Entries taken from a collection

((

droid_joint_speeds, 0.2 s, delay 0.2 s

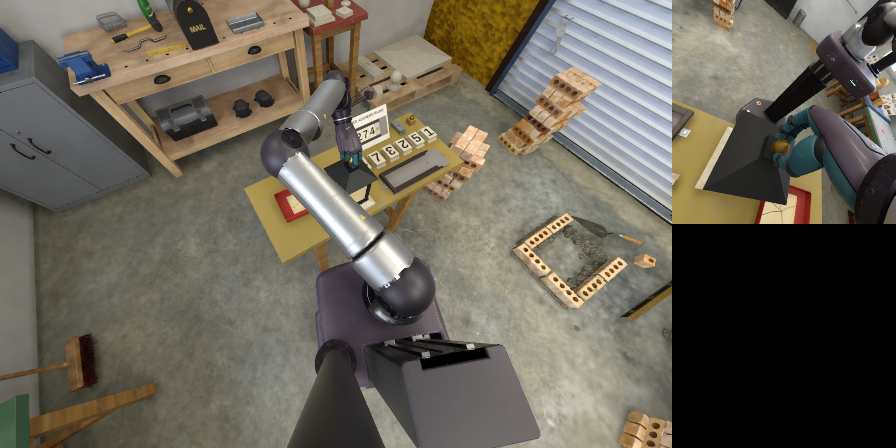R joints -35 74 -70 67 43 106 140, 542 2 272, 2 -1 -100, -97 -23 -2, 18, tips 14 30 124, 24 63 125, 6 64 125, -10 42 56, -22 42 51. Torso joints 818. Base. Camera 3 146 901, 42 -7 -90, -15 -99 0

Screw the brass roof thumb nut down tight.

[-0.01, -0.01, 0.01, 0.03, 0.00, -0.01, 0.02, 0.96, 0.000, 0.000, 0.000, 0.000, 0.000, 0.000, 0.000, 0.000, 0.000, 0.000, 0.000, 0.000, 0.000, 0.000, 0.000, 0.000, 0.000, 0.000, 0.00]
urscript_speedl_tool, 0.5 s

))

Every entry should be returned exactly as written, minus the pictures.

droid_joint_speeds, 0.2 s, delay 0.2 s

R joints -35 74 -70 67 43 106 140, 542 2 272, 2 -1 -100, -97 -23 -2, 18, tips 14 30 124, 24 63 125, 6 64 125, -10 42 56, -22 42 51. Torso joints 818. Base. Camera 3 146 901, 42 -7 -90, -15 -99 0

Screw the brass roof thumb nut down tight.

[-0.01, -0.01, 0.01, 0.03, 0.00, -0.01, 0.02, 0.96, 0.000, 0.000, 0.000, 0.000, 0.000, 0.000, 0.000, 0.000, 0.000, 0.000, 0.000, 0.000, 0.000, 0.000, 0.000, 0.000, 0.000, 0.000, 0.00]
urscript_speedl_tool, 0.5 s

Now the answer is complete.